BI: Yes—and I think I shared with you the article we published in the International Journal of Gynecology & Obstetrics, titled “Prevention of Births in Gaza: Where Lies the Future?” That title reflects exactly what we’re seeing on the ground. This isn’t just neglect, it’s the active creation of conditions that prevent births. Maternal health is under direct attack. Women are being denied access to the most basic maternal and feminine hygiene resources.

We’re seeing outcomes that are devastating and difficult to even process. Some researchers are working to collect data across Gaza’s hospitals to understand the impact of displacement, trauma, and malnutrition on obstetric and pregnancy outcomes. But much of what we’re able to gather are only snapshots. And while those snapshots are valuable, for the historical and scientific record, they don’t capture the full scale of what’s happening.

We had hoped to conduct a more comprehensive analysis of maternal health and orthopedic injury patterns, but the reality is that hospitals are being bombed, wards are destroyed, supply chains are broken, and healthcare workers are displaced. I recently worked on studies about how the attacks have disrupted data collection in ENT and orthopedic services. One example was the European Gaza Hospital in Khan Younis, which had been one of the few hospitals with intact medical records—until it was attacked. That loss is more than symbolic; it makes it nearly impossible to continue this kind of work.

No one doing this research seriously believes it will stop the genocide. We are far past that illusion. But we do it because, a hundred years from now, someone must be able to tell the story of what happened in Palestine. Not just through personal testimonies—but through science, through medicine, through data.
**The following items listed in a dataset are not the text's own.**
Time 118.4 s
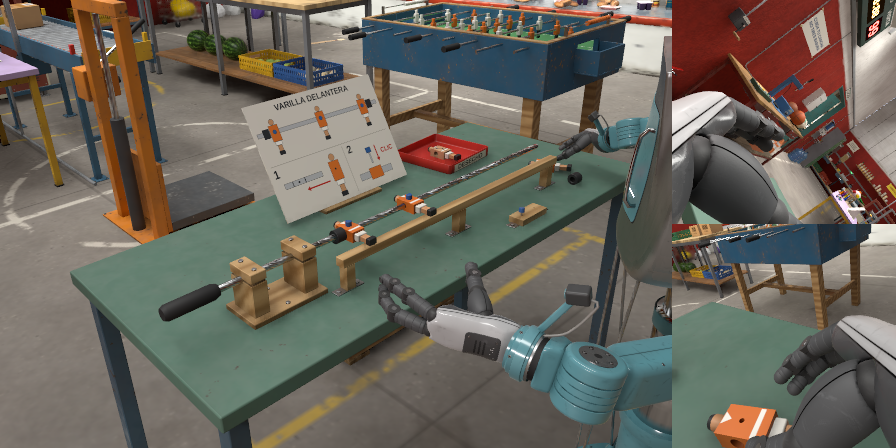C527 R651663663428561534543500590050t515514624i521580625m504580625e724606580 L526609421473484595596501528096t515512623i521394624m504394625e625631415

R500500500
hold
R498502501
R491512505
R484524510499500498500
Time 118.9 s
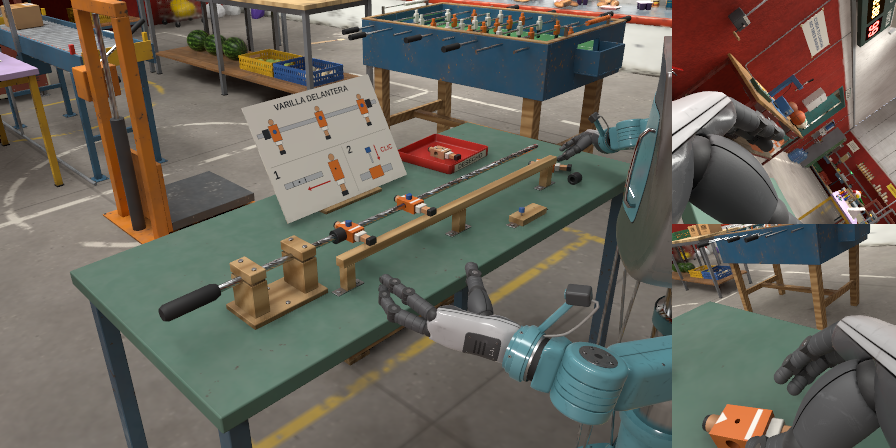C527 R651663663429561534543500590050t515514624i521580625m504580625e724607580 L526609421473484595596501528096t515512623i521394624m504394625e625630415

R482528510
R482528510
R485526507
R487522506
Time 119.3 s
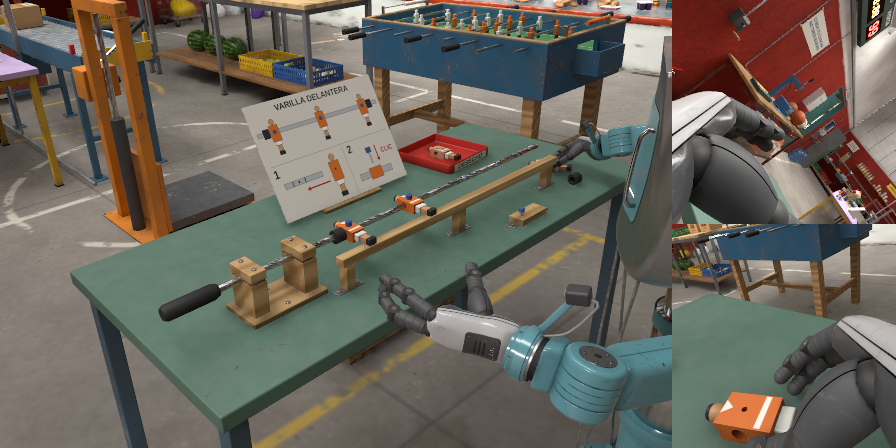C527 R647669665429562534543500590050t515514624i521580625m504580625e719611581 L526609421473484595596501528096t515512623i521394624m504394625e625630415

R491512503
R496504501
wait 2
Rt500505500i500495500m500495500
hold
So, the world cannot say it didn’t know.

BM: I believe a day of reckoning with the working class will come much sooner than that. 

For your closing remarks, please feel free to speak to whatever you feel is most urgent—any topic or final thoughts you’d like to share. If it’s not too sensitive, perhaps you could reflect on a recent conversation you’ve had with a physician or someone in Gaza. What are they saying right now? What would they want people outside to hear? I imagine their words would echo much of what you’ve shared today—but if there’s something you’ve been told recently, even an anecdote, that captures the moment, we’d be honored to hear it.

BI: There’s a word—exhaustion—but what we’re witnessing goes far beyond that. Over the past week, I’ve spoken with two or three physicians in Gaza, and we kept coming back to this image the world loves to hold onto: that Palestinians are the most resilient people on Earth. And yes, in many ways they are. They’ve endured more than most of us can even begin to comprehend. But we have to remember, they are also human. They get tired. They feel pain. They break down. There are Palestinians who want to leave, who want it all to stop, who simply want to survive. And when we cling too tightly to the image of the eternally resilient Palestinian, we risk dehumanizing them, turning them into symbols instead of seeing them as people.

One physician shared with me that when the brief ceasefire began in January, people returned to areas previously marked as red zones, places where Israel had declared anyone approaching would be shot. Some had gone there not out of defiance, but because they wanted to die. They had lost everything. Their families were gone, their bodies shattered, and they didn’t see a future worth living for.

This is the reality that’s often left out of the stories we tell. We celebrate the heroic, the martyred, the indestructible Palestinian, but we forget the human one. The one who is deeply, utterly exhausted. Just like any of us would be.

That’s what I want to leave you with: not just resilience, but humanity. Not just survival, but the unbearable weight of being made to survive through the unimaginable.